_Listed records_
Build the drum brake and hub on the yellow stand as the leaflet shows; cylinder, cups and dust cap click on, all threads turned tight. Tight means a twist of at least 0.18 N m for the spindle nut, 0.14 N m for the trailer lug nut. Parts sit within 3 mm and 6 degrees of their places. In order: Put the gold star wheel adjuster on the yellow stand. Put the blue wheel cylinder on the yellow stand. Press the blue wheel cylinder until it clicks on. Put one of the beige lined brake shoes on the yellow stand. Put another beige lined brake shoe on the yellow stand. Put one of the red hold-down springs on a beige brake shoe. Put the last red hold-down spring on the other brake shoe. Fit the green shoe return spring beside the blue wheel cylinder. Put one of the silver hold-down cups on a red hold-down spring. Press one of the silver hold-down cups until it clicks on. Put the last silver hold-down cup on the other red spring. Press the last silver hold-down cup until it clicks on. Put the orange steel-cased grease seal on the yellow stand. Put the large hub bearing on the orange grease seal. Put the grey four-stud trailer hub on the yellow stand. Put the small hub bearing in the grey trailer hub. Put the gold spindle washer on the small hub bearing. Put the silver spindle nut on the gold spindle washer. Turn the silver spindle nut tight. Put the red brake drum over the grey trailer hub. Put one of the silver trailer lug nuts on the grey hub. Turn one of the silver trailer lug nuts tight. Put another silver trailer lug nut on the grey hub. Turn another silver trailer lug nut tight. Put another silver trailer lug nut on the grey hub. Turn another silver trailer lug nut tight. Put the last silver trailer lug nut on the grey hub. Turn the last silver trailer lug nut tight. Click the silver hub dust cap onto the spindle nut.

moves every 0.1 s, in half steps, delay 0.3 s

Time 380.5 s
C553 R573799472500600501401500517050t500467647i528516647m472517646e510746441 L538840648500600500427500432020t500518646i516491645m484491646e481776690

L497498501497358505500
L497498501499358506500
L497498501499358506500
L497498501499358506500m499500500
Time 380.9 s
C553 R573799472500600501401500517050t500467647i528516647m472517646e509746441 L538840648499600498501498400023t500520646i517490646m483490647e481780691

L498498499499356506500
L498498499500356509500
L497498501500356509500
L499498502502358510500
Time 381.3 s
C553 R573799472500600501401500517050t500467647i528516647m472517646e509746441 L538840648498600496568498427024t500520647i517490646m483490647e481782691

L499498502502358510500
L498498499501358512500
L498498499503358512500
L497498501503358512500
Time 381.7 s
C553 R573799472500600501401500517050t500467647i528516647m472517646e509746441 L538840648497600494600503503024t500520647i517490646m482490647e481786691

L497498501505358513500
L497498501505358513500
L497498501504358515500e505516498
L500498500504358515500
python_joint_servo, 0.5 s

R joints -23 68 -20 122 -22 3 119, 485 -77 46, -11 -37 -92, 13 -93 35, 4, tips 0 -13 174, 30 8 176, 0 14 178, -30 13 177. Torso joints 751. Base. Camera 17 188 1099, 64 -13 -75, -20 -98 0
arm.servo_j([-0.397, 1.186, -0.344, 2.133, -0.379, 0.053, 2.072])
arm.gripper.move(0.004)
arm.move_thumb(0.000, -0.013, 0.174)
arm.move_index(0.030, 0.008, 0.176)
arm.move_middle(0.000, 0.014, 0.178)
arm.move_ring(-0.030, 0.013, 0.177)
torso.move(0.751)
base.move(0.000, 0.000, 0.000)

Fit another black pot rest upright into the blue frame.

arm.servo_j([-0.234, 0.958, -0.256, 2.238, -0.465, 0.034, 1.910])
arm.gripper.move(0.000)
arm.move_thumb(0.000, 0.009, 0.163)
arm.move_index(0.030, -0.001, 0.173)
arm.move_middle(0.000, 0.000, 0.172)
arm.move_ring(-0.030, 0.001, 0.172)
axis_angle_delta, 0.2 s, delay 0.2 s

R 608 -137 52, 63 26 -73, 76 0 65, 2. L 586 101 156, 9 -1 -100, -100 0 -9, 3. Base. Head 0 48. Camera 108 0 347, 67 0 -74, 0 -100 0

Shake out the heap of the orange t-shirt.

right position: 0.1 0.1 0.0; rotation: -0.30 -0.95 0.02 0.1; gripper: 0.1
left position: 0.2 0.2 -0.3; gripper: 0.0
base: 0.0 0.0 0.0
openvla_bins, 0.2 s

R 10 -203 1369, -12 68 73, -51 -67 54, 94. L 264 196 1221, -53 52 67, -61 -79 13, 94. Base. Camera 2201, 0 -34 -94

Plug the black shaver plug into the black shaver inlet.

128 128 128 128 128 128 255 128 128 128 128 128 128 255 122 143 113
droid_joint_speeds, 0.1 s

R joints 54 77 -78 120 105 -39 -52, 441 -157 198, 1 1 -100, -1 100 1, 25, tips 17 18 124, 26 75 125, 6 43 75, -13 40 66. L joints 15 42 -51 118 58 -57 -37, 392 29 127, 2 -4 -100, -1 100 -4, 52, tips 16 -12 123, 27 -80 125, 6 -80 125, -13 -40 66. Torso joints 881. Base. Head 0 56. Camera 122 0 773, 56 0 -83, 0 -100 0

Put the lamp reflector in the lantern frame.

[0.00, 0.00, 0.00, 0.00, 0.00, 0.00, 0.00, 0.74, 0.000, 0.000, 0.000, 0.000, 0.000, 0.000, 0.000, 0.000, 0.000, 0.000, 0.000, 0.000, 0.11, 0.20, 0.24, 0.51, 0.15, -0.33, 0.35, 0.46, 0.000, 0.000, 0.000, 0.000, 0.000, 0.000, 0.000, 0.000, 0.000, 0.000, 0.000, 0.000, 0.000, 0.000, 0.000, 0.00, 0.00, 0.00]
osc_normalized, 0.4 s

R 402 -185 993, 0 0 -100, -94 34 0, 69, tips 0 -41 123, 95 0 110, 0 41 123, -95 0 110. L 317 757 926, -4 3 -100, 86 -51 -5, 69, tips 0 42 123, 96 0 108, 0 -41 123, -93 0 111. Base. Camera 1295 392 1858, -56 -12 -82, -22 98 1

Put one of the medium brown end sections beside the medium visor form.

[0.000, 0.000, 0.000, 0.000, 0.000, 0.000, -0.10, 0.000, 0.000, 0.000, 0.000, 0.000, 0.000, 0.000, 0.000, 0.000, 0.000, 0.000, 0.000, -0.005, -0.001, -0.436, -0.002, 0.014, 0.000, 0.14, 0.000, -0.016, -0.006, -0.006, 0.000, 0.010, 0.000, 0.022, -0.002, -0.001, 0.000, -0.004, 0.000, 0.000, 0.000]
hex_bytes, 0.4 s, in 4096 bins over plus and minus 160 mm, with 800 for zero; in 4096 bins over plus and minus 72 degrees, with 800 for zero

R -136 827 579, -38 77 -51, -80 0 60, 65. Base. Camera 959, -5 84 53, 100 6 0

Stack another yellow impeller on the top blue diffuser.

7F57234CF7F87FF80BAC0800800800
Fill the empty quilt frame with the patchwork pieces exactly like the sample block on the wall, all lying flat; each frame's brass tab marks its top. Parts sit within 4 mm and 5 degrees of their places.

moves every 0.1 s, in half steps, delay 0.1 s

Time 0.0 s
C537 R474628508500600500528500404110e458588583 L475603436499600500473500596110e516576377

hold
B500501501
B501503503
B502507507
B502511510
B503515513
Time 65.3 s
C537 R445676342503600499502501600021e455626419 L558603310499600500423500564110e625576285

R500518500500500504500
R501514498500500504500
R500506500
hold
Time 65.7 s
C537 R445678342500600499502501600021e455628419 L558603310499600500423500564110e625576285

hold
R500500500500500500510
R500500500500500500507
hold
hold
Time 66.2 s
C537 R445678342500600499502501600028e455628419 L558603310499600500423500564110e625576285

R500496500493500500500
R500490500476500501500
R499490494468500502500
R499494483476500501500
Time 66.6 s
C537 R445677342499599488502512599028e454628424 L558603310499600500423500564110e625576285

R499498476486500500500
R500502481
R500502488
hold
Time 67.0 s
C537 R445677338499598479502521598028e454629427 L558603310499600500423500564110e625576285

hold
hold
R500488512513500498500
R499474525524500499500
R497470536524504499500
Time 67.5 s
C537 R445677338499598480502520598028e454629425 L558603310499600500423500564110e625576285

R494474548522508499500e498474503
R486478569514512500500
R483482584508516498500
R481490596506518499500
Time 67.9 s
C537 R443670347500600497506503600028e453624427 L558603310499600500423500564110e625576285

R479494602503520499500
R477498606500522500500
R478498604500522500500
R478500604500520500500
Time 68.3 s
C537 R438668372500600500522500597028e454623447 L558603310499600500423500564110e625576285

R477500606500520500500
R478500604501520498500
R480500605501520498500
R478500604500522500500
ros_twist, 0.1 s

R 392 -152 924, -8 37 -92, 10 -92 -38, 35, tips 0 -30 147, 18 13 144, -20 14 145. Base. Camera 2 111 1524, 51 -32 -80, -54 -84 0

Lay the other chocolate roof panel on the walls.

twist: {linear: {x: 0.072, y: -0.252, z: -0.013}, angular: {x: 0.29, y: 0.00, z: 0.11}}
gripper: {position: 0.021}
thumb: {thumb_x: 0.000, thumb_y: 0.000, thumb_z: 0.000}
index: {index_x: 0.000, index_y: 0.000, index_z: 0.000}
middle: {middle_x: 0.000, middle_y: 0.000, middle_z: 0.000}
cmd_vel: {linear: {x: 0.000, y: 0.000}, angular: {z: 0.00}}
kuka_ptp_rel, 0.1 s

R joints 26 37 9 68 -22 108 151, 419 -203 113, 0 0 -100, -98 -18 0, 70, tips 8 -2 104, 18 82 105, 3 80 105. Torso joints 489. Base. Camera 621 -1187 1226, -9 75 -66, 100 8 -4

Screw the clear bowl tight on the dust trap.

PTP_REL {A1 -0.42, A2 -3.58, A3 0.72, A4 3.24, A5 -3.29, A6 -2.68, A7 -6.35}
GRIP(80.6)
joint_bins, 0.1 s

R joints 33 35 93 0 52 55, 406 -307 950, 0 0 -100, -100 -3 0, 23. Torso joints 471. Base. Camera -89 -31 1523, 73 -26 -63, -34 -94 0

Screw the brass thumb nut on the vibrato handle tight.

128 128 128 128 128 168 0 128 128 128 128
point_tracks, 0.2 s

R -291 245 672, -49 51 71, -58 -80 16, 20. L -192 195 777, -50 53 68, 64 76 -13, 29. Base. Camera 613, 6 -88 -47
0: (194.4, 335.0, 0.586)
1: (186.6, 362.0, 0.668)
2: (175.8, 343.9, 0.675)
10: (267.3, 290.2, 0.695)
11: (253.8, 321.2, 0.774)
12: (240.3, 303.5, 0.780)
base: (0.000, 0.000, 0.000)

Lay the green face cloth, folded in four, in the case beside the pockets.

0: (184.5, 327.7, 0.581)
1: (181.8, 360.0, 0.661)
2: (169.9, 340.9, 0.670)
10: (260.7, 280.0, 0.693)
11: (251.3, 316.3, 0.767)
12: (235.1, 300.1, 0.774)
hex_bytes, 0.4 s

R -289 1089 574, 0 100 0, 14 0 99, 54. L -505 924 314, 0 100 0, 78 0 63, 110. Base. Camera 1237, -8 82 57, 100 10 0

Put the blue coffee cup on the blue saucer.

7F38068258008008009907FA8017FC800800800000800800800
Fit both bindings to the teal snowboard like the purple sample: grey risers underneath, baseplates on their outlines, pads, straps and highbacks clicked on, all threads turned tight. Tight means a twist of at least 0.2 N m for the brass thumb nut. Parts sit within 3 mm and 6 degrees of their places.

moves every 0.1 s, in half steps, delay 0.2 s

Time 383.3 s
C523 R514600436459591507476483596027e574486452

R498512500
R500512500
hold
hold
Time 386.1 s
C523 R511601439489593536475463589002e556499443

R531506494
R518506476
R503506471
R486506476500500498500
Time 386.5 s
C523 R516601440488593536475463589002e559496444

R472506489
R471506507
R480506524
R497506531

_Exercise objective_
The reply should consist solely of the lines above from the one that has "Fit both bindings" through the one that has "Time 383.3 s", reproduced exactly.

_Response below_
Fit both bindings to the teal snowboard like the purple sample: grey risers underneath, baseplates on their outlines, pads, straps and highbacks clicked on, all threads turned tight. Tight means a twist of at least 0.2 N m for the brass thumb nut. Parts sit within 3 mm and 6 degrees of their places.

moves every 0.1 s, in half steps, delay 0.2 s

Time 383.3 s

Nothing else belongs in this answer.